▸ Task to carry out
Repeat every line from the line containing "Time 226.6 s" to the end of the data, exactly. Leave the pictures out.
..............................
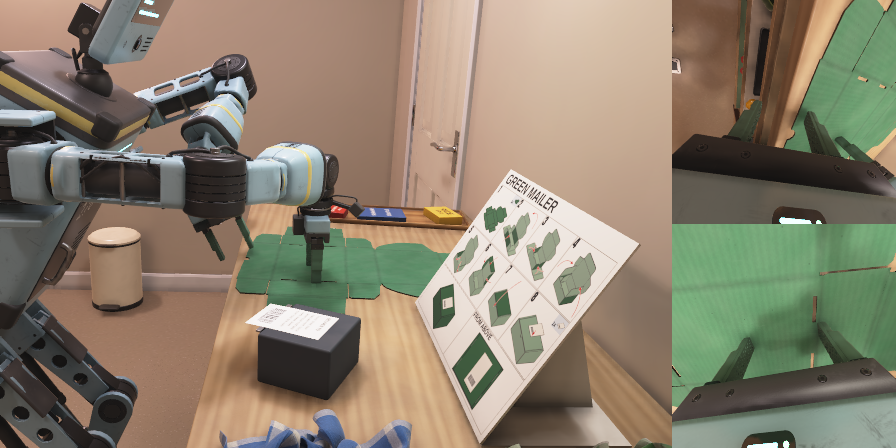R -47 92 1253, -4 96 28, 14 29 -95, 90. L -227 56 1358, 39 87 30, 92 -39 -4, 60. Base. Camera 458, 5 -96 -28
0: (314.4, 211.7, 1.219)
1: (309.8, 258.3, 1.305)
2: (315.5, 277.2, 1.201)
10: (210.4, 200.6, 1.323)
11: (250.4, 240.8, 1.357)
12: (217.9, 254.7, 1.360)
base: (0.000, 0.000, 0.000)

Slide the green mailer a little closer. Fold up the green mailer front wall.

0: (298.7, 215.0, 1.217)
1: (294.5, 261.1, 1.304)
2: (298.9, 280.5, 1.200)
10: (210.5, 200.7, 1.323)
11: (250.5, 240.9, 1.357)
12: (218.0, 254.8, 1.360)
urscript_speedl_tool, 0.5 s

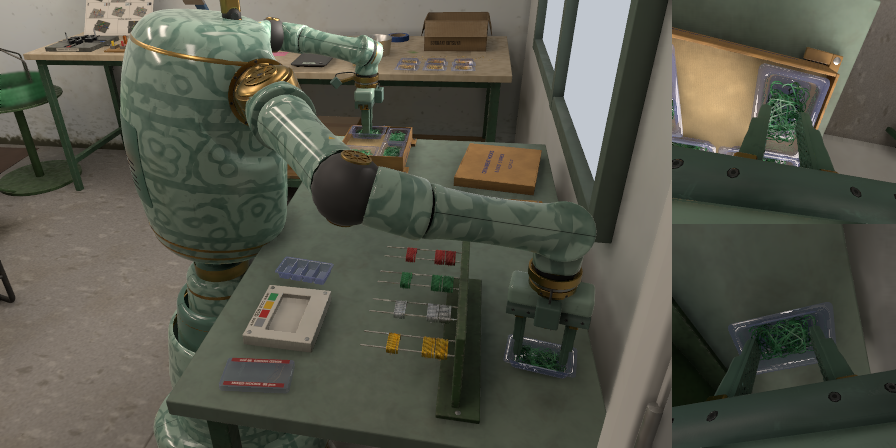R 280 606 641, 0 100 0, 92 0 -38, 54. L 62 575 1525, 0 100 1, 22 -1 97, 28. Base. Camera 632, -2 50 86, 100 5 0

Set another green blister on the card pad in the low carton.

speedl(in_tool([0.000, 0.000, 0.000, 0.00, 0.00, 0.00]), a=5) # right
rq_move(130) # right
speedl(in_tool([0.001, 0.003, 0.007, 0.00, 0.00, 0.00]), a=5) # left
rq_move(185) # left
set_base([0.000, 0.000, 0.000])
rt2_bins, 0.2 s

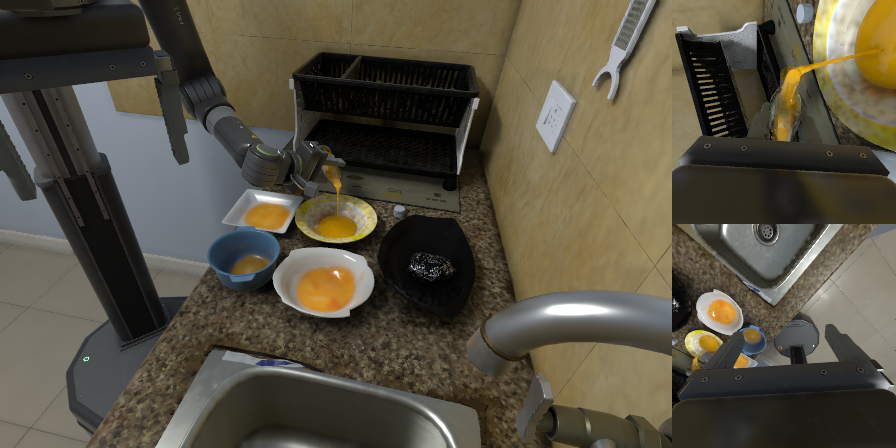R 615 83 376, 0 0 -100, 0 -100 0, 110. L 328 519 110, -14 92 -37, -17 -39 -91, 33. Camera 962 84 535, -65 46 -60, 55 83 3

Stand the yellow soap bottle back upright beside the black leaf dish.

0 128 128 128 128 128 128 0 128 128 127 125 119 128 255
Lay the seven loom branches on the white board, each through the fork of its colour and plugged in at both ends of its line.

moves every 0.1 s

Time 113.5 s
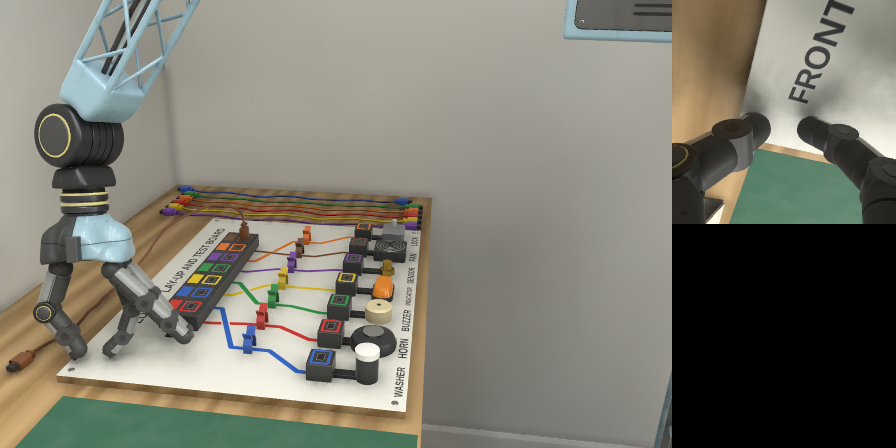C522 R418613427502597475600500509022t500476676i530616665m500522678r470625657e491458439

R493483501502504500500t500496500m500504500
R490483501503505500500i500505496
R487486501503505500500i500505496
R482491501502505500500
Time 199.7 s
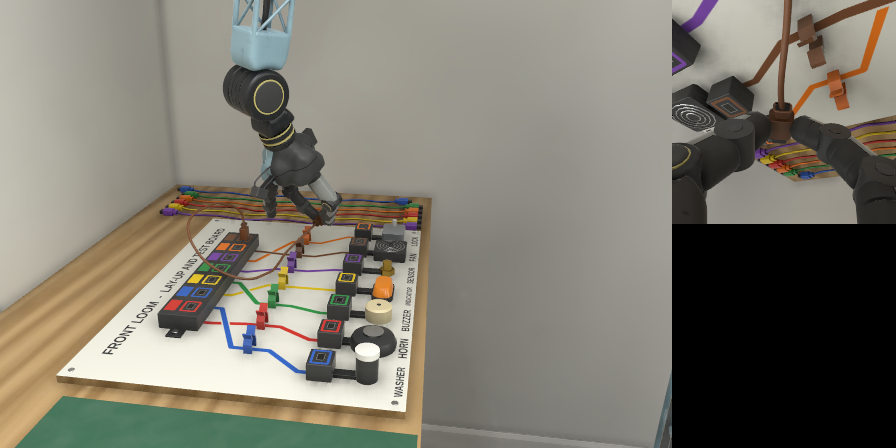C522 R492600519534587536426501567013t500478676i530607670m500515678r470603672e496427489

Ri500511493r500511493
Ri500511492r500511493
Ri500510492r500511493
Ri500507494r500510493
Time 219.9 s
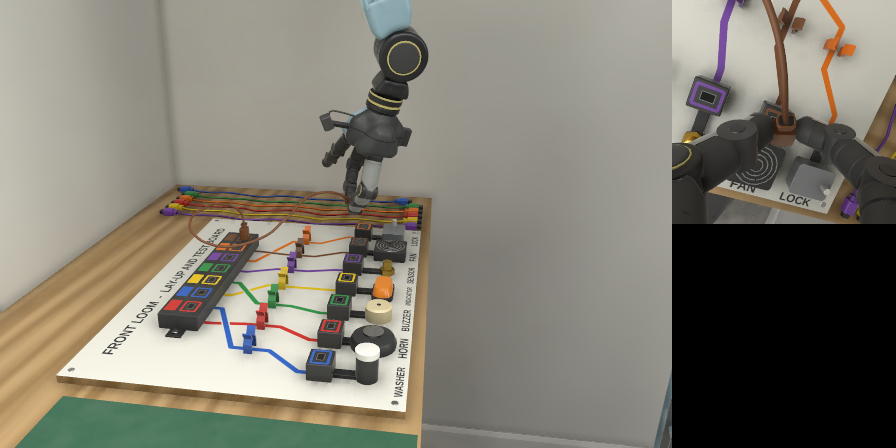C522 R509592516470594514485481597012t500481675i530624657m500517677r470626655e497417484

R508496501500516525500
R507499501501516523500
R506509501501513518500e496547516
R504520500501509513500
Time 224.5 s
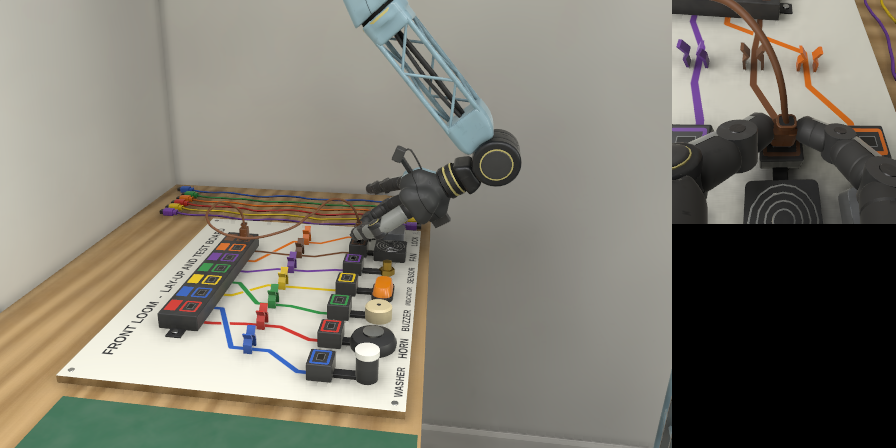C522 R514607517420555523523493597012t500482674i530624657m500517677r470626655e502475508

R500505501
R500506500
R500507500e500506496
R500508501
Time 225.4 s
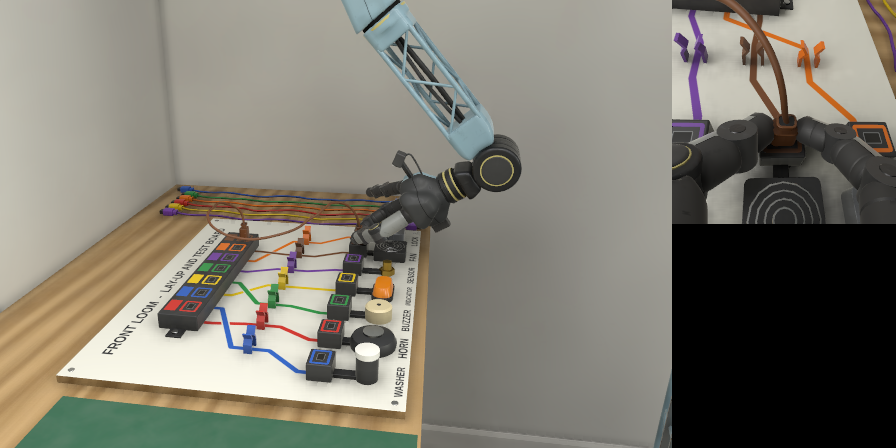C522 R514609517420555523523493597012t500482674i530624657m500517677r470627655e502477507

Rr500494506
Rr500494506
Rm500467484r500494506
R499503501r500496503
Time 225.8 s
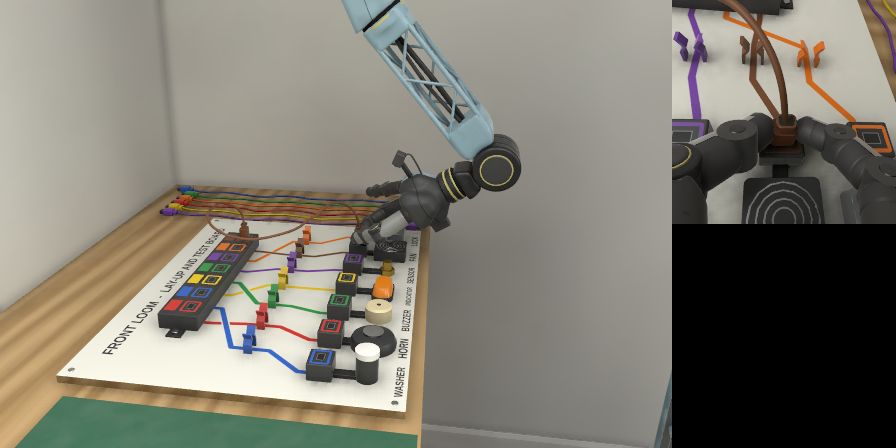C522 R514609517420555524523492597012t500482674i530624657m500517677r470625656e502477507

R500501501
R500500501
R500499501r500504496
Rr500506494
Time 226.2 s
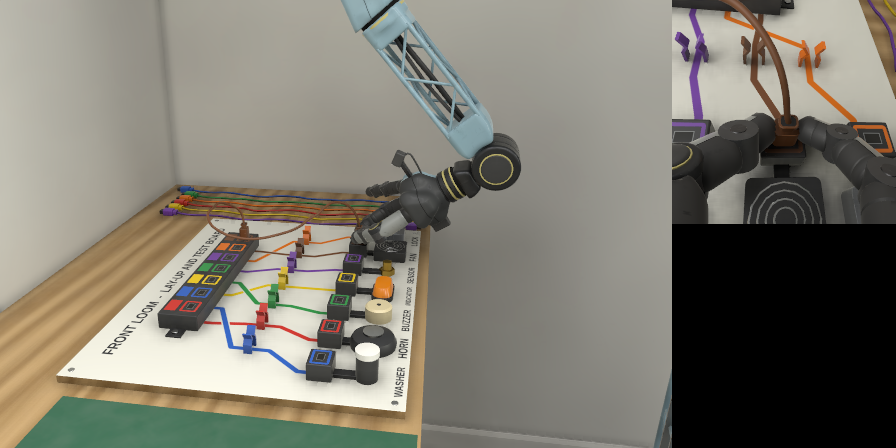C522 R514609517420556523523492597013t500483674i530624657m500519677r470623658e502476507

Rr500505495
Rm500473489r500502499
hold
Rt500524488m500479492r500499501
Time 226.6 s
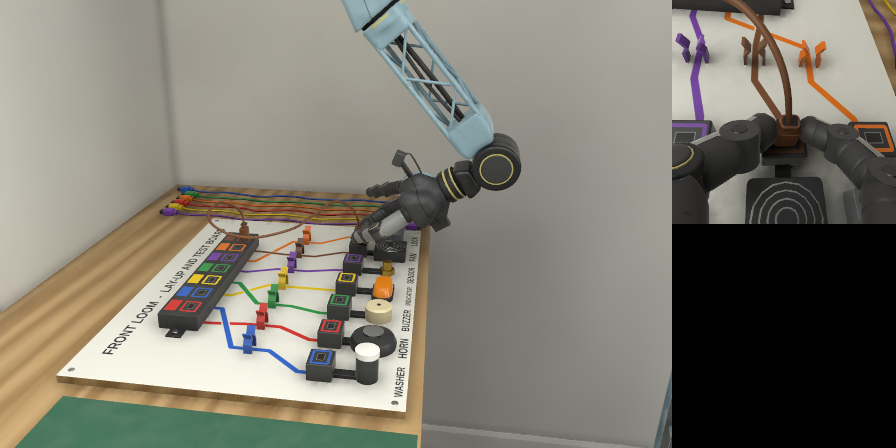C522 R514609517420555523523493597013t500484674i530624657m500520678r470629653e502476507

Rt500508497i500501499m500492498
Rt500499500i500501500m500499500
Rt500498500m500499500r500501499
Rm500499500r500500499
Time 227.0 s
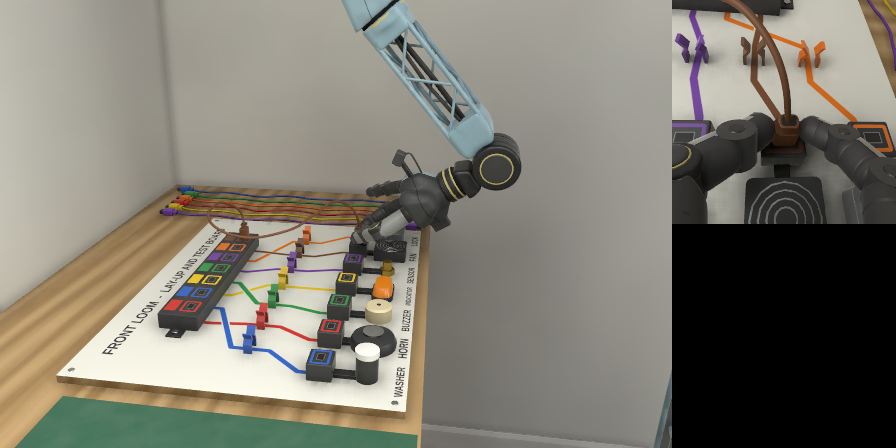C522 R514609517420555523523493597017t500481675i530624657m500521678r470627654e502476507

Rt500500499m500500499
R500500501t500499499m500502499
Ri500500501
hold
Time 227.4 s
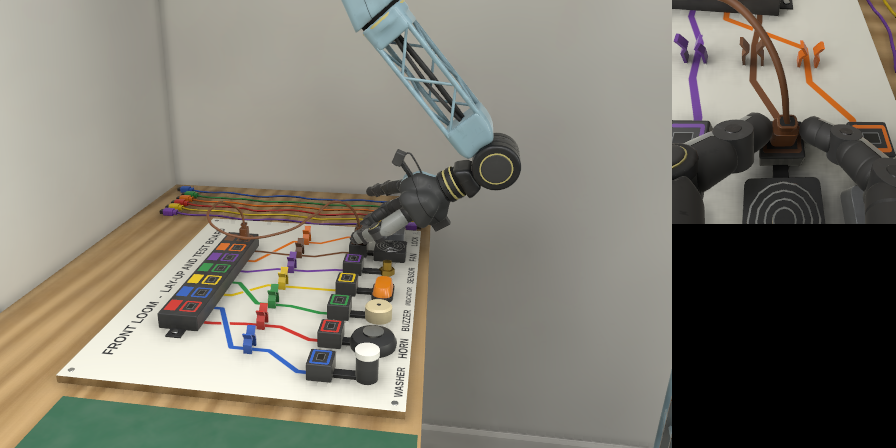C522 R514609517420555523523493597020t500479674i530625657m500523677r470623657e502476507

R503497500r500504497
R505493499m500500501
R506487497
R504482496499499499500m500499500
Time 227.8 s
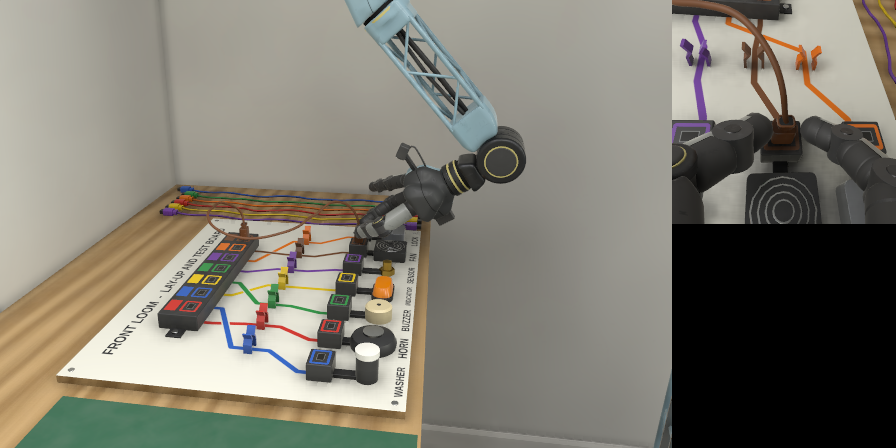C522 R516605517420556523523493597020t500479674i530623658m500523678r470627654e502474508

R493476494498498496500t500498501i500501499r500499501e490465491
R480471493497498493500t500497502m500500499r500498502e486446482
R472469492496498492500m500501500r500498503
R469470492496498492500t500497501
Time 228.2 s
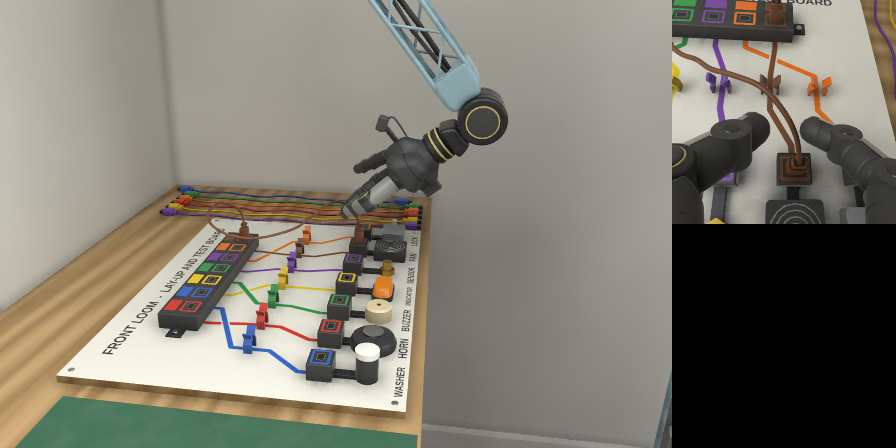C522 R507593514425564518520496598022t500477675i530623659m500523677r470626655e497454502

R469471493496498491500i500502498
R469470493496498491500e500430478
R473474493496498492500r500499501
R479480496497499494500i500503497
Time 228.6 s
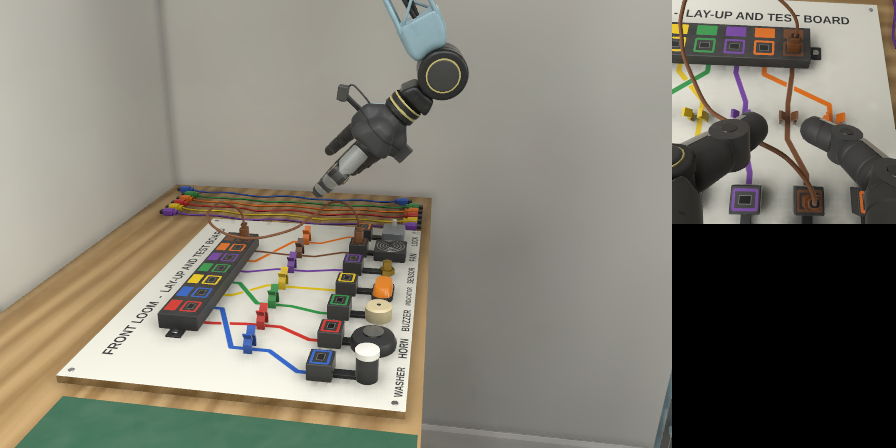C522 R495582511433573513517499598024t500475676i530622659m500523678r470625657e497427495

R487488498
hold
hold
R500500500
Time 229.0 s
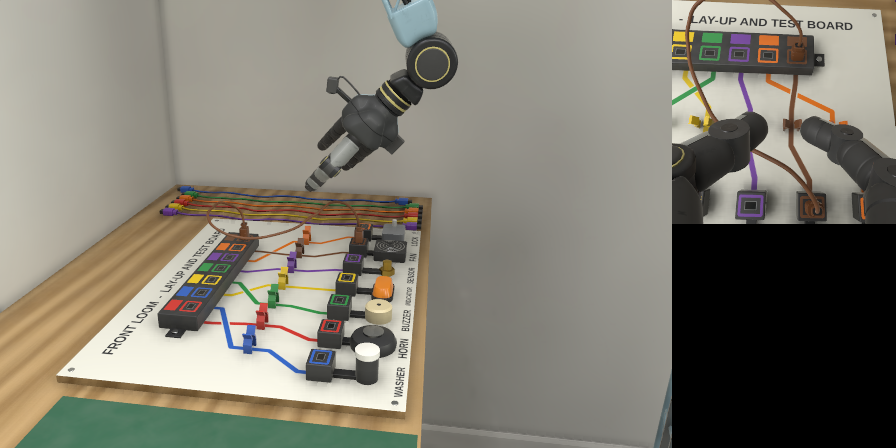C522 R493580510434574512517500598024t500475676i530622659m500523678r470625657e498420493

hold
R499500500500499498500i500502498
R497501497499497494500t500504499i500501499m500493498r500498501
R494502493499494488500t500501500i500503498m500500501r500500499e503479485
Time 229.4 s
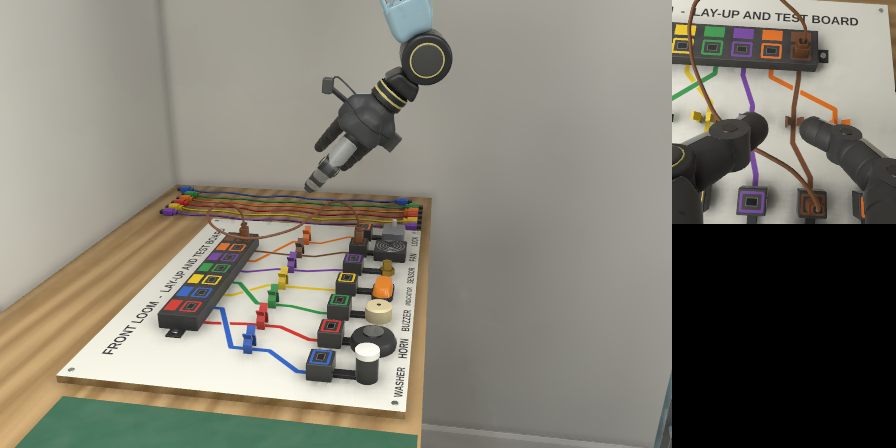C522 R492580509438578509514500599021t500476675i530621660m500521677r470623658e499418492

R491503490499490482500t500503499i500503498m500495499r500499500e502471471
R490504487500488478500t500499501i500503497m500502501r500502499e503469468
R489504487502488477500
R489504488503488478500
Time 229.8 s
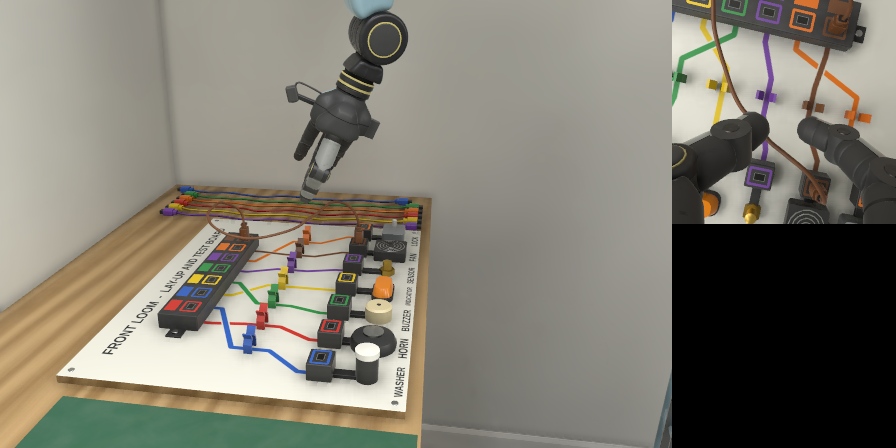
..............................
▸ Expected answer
Time 226.6 s
C522 R514609517420555523523493597013t500484674i530624657m500520678r470629653e502476507

Rt500508497i500501499m500492498
Rt500499500i500501500m500499500
Rt500498500m500499500r500501499
Rm500499500r500500499
Time 227.0 s
C522 R514609517420555523523493597017t500481675i530624657m500521678r470627654e502476507

Rt500500499m500500499
R500500501t500499499m500502499
Ri500500501
hold
Time 227.4 s
C522 R514609517420555523523493597020t500479674i530625657m500523677r470623657e502476507

R503497500r500504497
R505493499m500500501
R506487497
R504482496499499499500m500499500
Time 227.8 s
C522 R516605517420556523523493597020t500479674i530623658m500523678r470627654e502474508

R493476494498498496500t500498501i500501499r500499501e490465491
R480471493497498493500t500497502m500500499r500498502e486446482
R472469492496498492500m500501500r500498503
R469470492496498492500t500497501
Time 228.2 s
C522 R507593514425564518520496598022t500477675i530623659m500523677r470626655e497454502

R469471493496498491500i500502498
R469470493496498491500e500430478
R473474493496498492500r500499501
R479480496497499494500i500503497
Time 228.6 s
C522 R495582511433573513517499598024t500475676i530622659m500523678r470625657e497427495

R487488498
hold
hold
R500500500
Time 229.0 s
C522 R493580510434574512517500598024t500475676i530622659m500523678r470625657e498420493

hold
R499500500500499498500i500502498
R497501497499497494500t500504499i500501499m500493498r500498501
R494502493499494488500t500501500i500503498m500500501r500500499e503479485
Time 229.4 s
C522 R492580509438578509514500599021t500476675i530621660m500521677r470623658e499418492

R491503490499490482500t500503499i500503498m500495499r500499500e502471471
R490504487500488478500t500499501i500503497m500502501r500502499e503469468
R489504487502488477500
R489504488503488478500
Time 229.8 s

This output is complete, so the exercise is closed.